Interscope’s refusal to release Bachelor #2 coincided nicely with Mann’s unexpected (and Academy Award-nominated) success with her songs for the Paul Thomas Anderson movie Magnolia in 1999. Flush with the royalties generated by the Magnolia soundtrack, Mann was able to buy back the album from the label and made the momentous decision to release it herself. Although not considered among the best of her career, Bachelor #2 was a rousing success for an independently released and promoted album. More important, it was her vindication, a success achieved without label support or interference. Freedom from label restraint can itself be a poorly navigated two-way street if the unshackled artist doesn’t impose some appropriate boundaries on his or her own work. If there is a positive side to label meddling, it is that a critical and creatively removed viewpoint can sometimes correct the trajectory of a project spinning dangerously toward self-indulgent twaddle. Mann has yet to fall victim to that particular pitfall in the recording process; while she may load up on the emotion of the moment, she works with an economy of sound as the perfect counterpoint. In the recording of both Bachelor #2 and Lost in Space, Mann encountered no significant obstacles that could have caused her to rethink her label-less journey.

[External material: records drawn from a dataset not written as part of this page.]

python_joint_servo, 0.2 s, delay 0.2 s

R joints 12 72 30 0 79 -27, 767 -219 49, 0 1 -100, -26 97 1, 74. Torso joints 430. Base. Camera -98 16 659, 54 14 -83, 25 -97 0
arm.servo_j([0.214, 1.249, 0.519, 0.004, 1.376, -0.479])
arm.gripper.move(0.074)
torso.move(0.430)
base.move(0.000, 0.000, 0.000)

“I’ve been making records long enough that it’s not a big surprise,” says Mann. “I produced a lot of the last record myself. It wasn’t a big surprise that, at the end of the day, I found it to be a little more work than I wanted to take on. I was going to co-produce [Lost in Space] with Michael Lockwood, who’s played guitar with me for a long time, but he turned out to be this great producer, this great hidden gem. He was so good, I was like, ‘Dude, you’re the producer, take over.’ He did a great job. I would definitely work on the next record with him.”

With Lost in Space just barely out of the box, it seems odd to think in terms of the next record, but Mann’s new freedom from label timetables makes it easier to entertain such thoughts. And the new home studio she shares with husband Michael Penn makes it easier to facilitate the songwriting process.

“The way I like to work is if I have a song, I like to go in and record it while it’s fresh and interesting, rather than waiting for two years and recording everything at once, which is not really an optimum way to work,” says Mann. “You have no time to listen to things and get a perspective, where if you need to rerecord something, you can. If you record it all in one lump, you’re sort of stuck with it.”

The artwork accompanying Lost in Space is just as important to Mann as the music that it houses, and she has spared no expense in creating a fabulous package for the music. Renowned illustrator/graphic novelist Seth drew the cover art and the accompanying illustrations for each lyric page in the CD booklet, as well as a wry and melancholy panel cartoon that tells an oblique story every bit as compelling as Mann’s own songs. The way the booklet unfolds from the interior and the mechanics of the digipak’s gatefold come as close to vinyl album cover design as we’re likely to experience in the CD era. All of that additional planning and decision-making, usually the jurisdiction of a label’s art department, falls on Mann’s shoulders. It’s a responsibility she relishes — particularly the ability to spend more and give her audience a nicer product without worrying solely about the bottom line. “The package is a very heavily thought-out thing that really goes with the music well, and so I’m very concerned with making sure it looks good,” Mann says. “I usually come up with a design, and I have an art director that I’ve worked with for the past three records or so (Gail Marowitz), and she’s a really good friend of mine and she helps out tremendously.” This is an expensive and time-consuming element of Lost in Space’s presentation, and one that a major label would never have considered for a “mid-level” artist like Mann. That may well be the reason she has so adamantly pursued more elaborate and aesthetic settings for her gem-like albums, even when that luxury has come at considerable expense. It may also represent the only real expectation that she harbors for the actual release.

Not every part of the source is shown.